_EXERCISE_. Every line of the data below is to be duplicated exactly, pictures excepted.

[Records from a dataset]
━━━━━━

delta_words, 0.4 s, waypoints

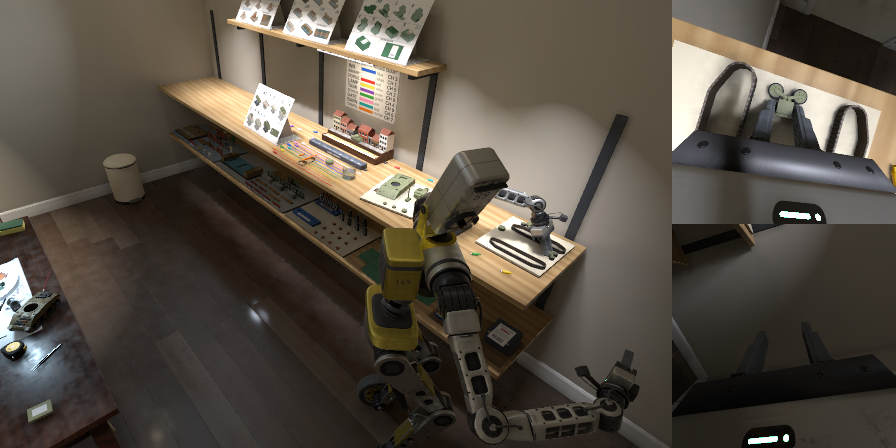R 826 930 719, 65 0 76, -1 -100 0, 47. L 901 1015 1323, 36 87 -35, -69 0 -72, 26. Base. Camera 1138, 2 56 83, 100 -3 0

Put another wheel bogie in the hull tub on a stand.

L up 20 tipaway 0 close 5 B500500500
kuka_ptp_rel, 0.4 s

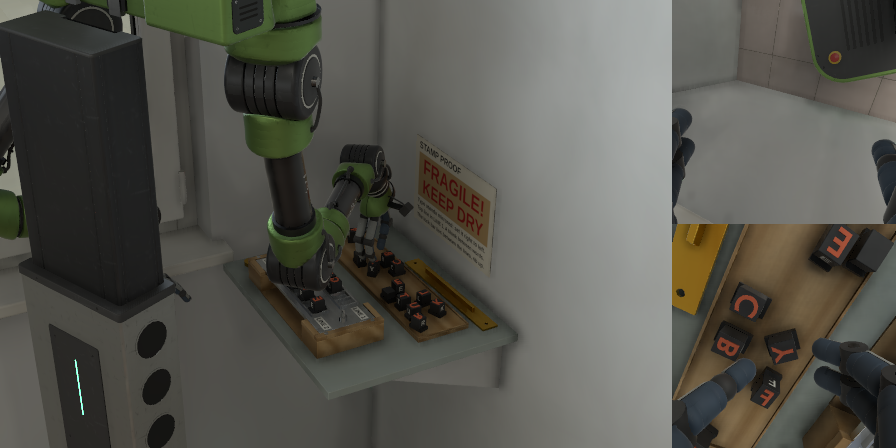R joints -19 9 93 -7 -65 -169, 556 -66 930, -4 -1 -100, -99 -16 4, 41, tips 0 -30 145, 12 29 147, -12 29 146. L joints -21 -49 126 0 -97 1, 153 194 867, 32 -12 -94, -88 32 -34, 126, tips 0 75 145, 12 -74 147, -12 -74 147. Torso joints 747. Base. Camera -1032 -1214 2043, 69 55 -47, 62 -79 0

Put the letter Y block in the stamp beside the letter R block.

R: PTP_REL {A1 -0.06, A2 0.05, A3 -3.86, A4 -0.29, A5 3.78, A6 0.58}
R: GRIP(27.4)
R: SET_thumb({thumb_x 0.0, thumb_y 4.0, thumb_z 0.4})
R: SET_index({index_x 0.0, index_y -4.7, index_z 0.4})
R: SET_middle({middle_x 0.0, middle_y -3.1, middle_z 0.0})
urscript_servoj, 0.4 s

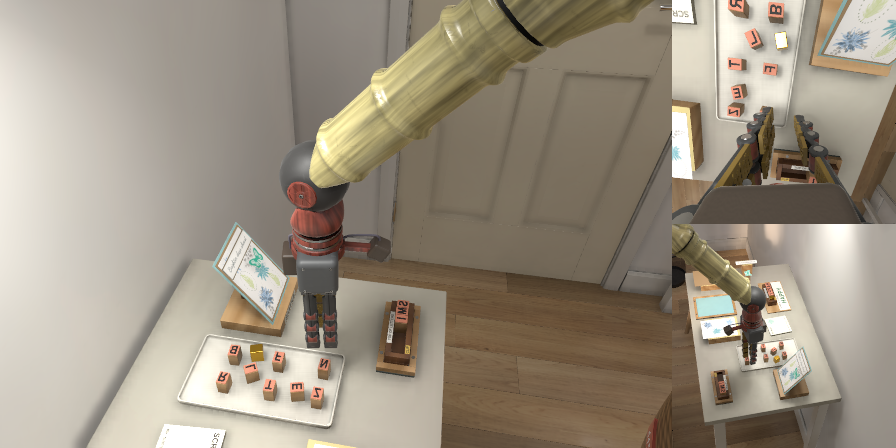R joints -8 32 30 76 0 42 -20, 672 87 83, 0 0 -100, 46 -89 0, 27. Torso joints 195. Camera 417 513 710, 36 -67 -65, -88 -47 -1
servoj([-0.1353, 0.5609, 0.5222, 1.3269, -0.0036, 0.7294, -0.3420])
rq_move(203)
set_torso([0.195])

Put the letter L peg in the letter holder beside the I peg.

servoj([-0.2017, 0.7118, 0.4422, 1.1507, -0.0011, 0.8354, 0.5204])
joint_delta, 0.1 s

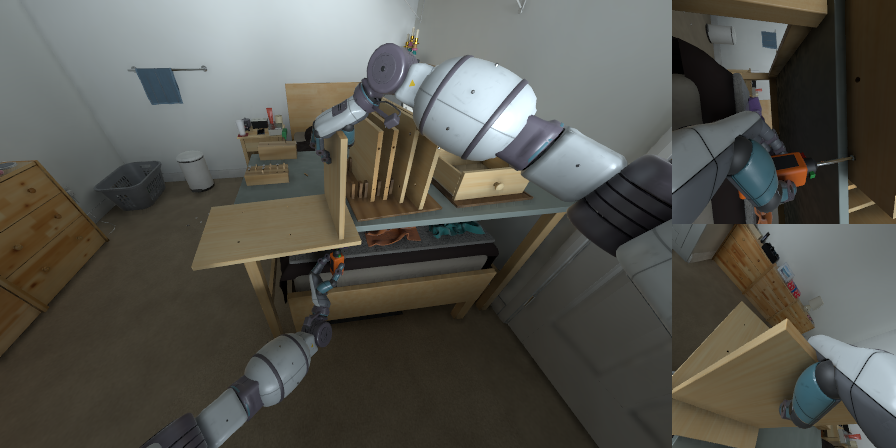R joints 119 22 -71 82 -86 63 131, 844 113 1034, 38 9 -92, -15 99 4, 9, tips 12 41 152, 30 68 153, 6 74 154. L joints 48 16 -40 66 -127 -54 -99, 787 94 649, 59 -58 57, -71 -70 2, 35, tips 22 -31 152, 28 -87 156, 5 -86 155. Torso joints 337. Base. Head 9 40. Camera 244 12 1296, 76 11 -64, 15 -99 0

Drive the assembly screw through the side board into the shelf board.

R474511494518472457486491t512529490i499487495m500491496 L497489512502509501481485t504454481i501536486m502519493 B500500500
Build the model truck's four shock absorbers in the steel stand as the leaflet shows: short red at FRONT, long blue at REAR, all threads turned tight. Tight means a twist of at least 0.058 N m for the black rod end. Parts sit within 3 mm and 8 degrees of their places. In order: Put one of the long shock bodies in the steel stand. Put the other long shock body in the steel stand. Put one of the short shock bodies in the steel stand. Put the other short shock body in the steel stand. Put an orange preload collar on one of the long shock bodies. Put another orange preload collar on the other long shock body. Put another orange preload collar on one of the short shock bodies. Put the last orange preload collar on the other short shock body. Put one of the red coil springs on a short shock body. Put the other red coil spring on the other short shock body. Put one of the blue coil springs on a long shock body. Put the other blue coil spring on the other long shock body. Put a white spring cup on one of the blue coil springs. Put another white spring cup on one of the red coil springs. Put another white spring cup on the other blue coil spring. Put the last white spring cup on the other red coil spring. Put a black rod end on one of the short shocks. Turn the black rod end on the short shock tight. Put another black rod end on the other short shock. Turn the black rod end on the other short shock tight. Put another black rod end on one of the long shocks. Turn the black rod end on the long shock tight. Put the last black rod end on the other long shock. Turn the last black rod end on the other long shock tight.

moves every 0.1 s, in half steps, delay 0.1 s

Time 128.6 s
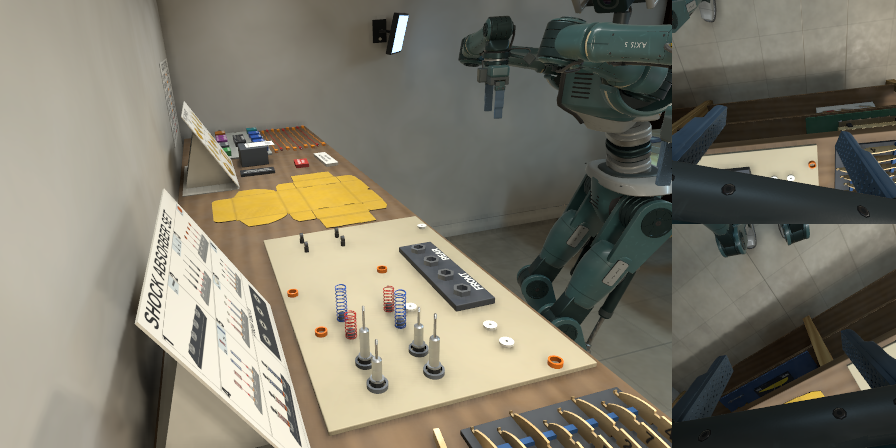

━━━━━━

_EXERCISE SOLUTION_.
delta_words, 0.4 s, waypoints

R 826 930 719, 65 0 76, -1 -100 0, 47. L 901 1015 1323, 36 87 -35, -69 0 -72, 26. Base. Camera 1138, 2 56 83, 100 -3 0

Put another wheel bogie in the hull tub on a stand.

L up 20 tipaway 0 close 5 B500500500
kuka_ptp_rel, 0.4 s

R joints -19 9 93 -7 -65 -169, 556 -66 930, -4 -1 -100, -99 -16 4, 41, tips 0 -30 145, 12 29 147, -12 29 146. L joints -21 -49 126 0 -97 1, 153 194 867, 32 -12 -94, -88 32 -34, 126, tips 0 75 145, 12 -74 147, -12 -74 147. Torso joints 747. Base. Camera -1032 -1214 2043, 69 55 -47, 62 -79 0

Put the letter Y block in the stamp beside the letter R block.

R: PTP_REL {A1 -0.06, A2 0.05, A3 -3.86, A4 -0.29, A5 3.78, A6 0.58}
R: GRIP(27.4)
R: SET_thumb({thumb_x 0.0, thumb_y 4.0, thumb_z 0.4})
R: SET_index({index_x 0.0, index_y -4.7, index_z 0.4})
R: SET_middle({middle_x 0.0, middle_y -3.1, middle_z 0.0})
urscript_servoj, 0.4 s

R joints -8 32 30 76 0 42 -20, 672 87 83, 0 0 -100, 46 -89 0, 27. Torso joints 195. Camera 417 513 710, 36 -67 -65, -88 -47 -1
servoj([-0.1353, 0.5609, 0.5222, 1.3269, -0.0036, 0.7294, -0.3420])
rq_move(203)
set_torso([0.195])

Put the letter L peg in the letter holder beside the I peg.

servoj([-0.2017, 0.7118, 0.4422, 1.1507, -0.0011, 0.8354, 0.5204])
joint_delta, 0.1 s

R joints 119 22 -71 82 -86 63 131, 844 113 1034, 38 9 -92, -15 99 4, 9, tips 12 41 152, 30 68 153, 6 74 154. L joints 48 16 -40 66 -127 -54 -99, 787 94 649, 59 -58 57, -71 -70 2, 35, tips 22 -31 152, 28 -87 156, 5 -86 155. Torso joints 337. Base. Head 9 40. Camera 244 12 1296, 76 11 -64, 15 -99 0

Drive the assembly screw through the side board into the shelf board.

R474511494518472457486491t512529490i499487495m500491496 L497489512502509501481485t504454481i501536486m502519493 B500500500
Build the model truck's four shock absorbers in the steel stand as the leaflet shows: short red at FRONT, long blue at REAR, all threads turned tight. Tight means a twist of at least 0.058 N m for the black rod end. Parts sit within 3 mm and 8 degrees of their places. In order: Put one of the long shock bodies in the steel stand. Put the other long shock body in the steel stand. Put one of the short shock bodies in the steel stand. Put the other short shock body in the steel stand. Put an orange preload collar on one of the long shock bodies. Put another orange preload collar on the other long shock body. Put another orange preload collar on one of the short shock bodies. Put the last orange preload collar on the other short shock body. Put one of the red coil springs on a short shock body. Put the other red coil spring on the other short shock body. Put one of the blue coil springs on a long shock body. Put the other blue coil spring on the other long shock body. Put a white spring cup on one of the blue coil springs. Put another white spring cup on one of the red coil springs. Put another white spring cup on the other blue coil spring. Put the last white spring cup on the other red coil spring. Put a black rod end on one of the short shocks. Turn the black rod end on the short shock tight. Put another black rod end on the other short shock. Turn the black rod end on the other short shock tight. Put another black rod end on one of the long shocks. Turn the black rod end on the long shock tight. Put the last black rod end on the other long shock. Turn the last black rod end on the other long shock tight.

moves every 0.1 s, in half steps, delay 0.1 s

Time 128.6 s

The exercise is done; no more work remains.